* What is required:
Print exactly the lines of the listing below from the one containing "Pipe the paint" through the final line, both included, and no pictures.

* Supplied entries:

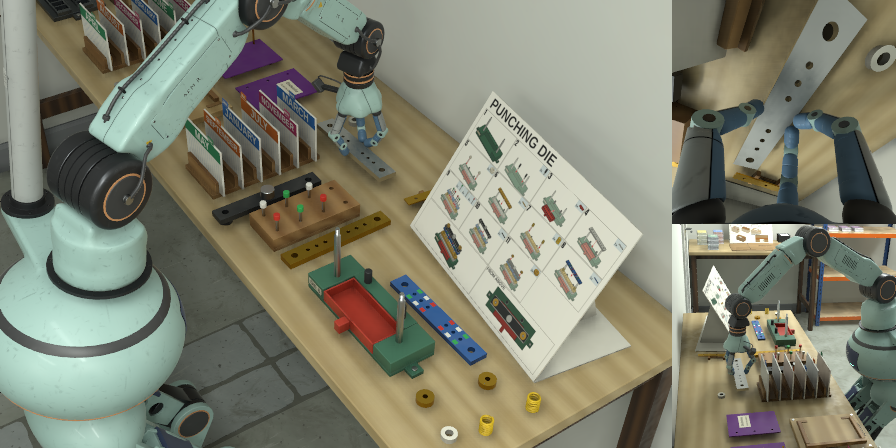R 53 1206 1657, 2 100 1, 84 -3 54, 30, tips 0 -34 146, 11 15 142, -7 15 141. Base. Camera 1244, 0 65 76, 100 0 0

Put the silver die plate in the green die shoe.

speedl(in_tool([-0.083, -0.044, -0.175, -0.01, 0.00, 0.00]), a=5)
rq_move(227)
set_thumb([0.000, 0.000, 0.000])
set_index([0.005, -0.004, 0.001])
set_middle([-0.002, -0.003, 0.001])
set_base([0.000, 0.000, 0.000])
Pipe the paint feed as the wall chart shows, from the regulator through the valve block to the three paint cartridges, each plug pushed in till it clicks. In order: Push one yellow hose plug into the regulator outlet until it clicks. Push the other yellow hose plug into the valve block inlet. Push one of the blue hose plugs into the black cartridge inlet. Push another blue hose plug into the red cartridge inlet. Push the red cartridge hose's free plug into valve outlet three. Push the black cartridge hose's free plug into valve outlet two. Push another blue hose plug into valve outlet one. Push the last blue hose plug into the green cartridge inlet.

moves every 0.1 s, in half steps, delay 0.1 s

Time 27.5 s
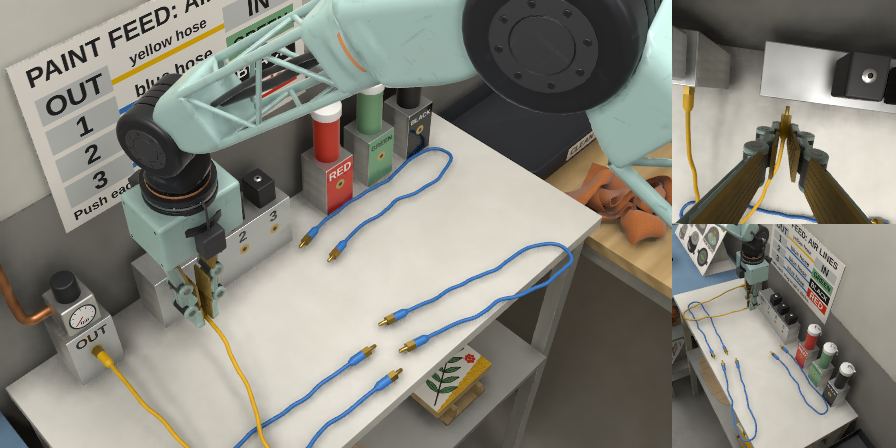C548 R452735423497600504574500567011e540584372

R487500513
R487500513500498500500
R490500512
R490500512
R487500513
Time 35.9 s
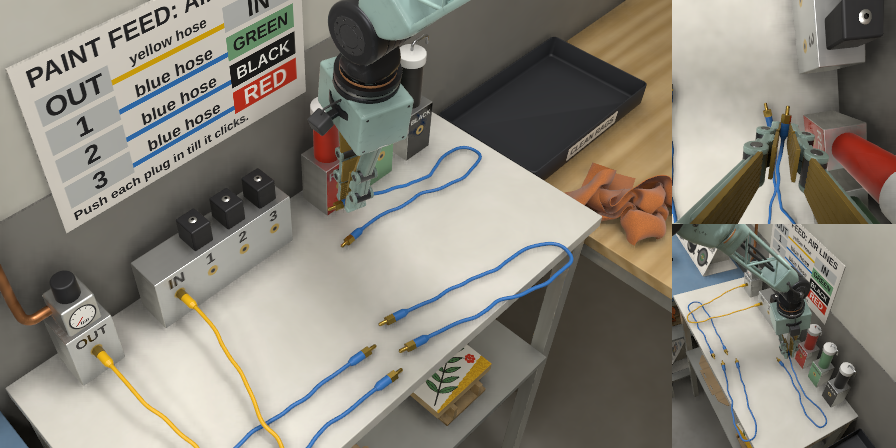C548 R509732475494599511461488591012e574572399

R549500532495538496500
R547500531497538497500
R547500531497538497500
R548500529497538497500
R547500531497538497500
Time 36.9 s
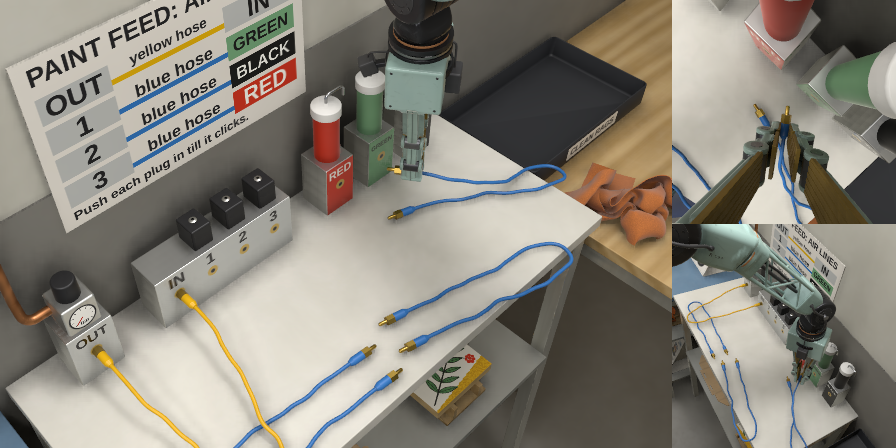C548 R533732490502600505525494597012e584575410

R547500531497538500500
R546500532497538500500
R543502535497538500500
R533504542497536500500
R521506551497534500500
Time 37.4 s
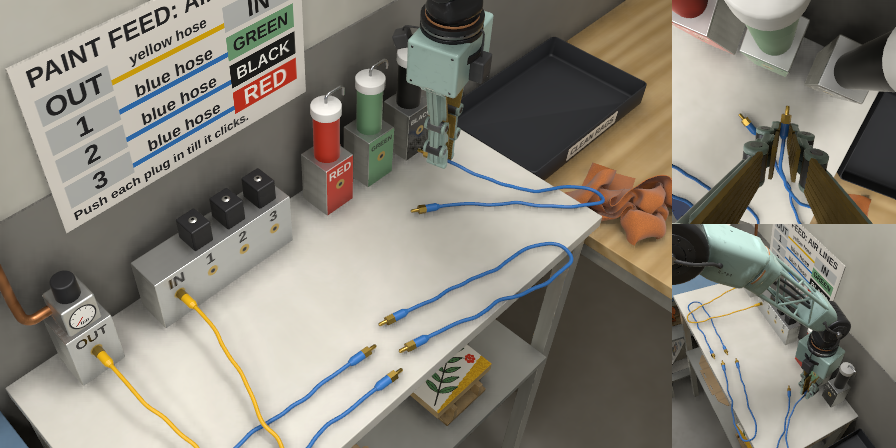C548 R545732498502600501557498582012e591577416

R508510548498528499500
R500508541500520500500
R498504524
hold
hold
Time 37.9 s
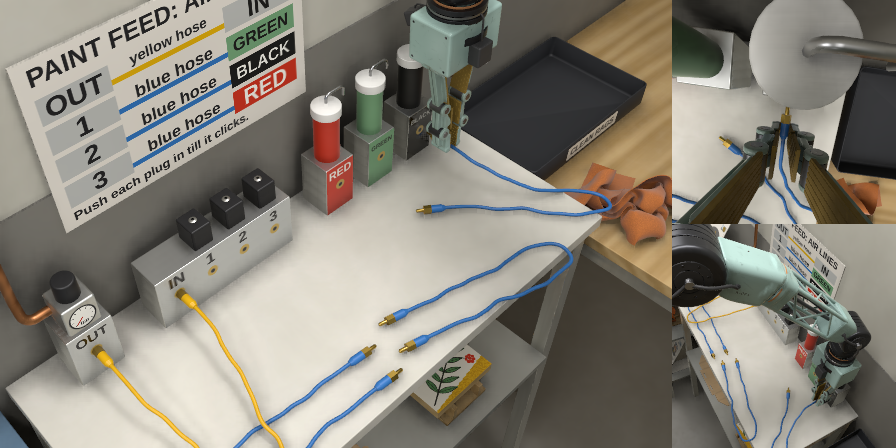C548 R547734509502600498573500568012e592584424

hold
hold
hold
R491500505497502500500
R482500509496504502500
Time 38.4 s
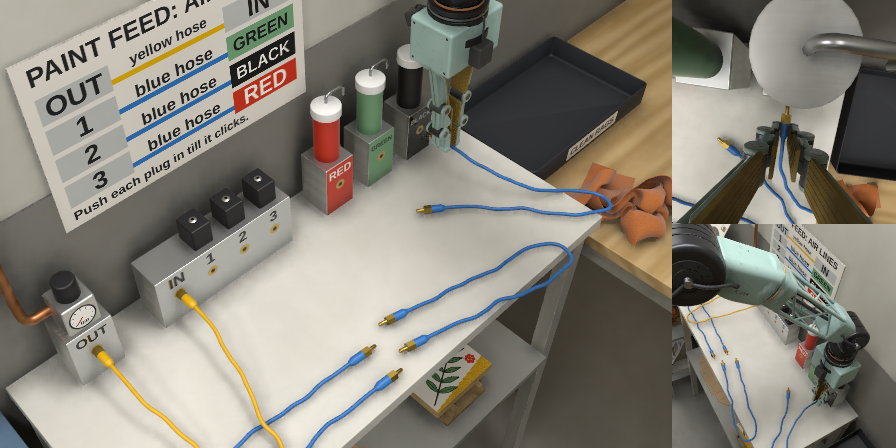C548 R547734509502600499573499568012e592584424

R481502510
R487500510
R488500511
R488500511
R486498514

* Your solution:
Pipe the paint feed as the wall chart shows, from the regulator through the valve block to the three paint cartridges, each plug pushed in till it clicks. In order: Push one yellow hose plug into the regulator outlet until it clicks. Push the other yellow hose plug into the valve block inlet. Push one of the blue hose plugs into the black cartridge inlet. Push another blue hose plug into the red cartridge inlet. Push the red cartridge hose's free plug into valve outlet three. Push the black cartridge hose's free plug into valve outlet two. Push another blue hose plug into valve outlet one. Push the last blue hose plug into the green cartridge inlet.

moves every 0.1 s, in half steps, delay 0.1 s

Time 27.5 s
C548 R452735423497600504574500567011e540584372

R487500513
R487500513500498500500
R490500512
R490500512
R487500513
Time 35.9 s
C548 R509732475494599511461488591012e574572399

R549500532495538496500
R547500531497538497500
R547500531497538497500
R548500529497538497500
R547500531497538497500
Time 36.9 s
C548 R533732490502600505525494597012e584575410

R547500531497538500500
R546500532497538500500
R543502535497538500500
R533504542497536500500
R521506551497534500500
Time 37.4 s
C548 R545732498502600501557498582012e591577416

R508510548498528499500
R500508541500520500500
R498504524
hold
hold
Time 37.9 s
C548 R547734509502600498573500568012e592584424

hold
hold
hold
R491500505497502500500
R482500509496504502500
Time 38.4 s
C548 R547734509502600499573499568012e592584424

R481502510
R487500510
R488500511
R488500511
R486498514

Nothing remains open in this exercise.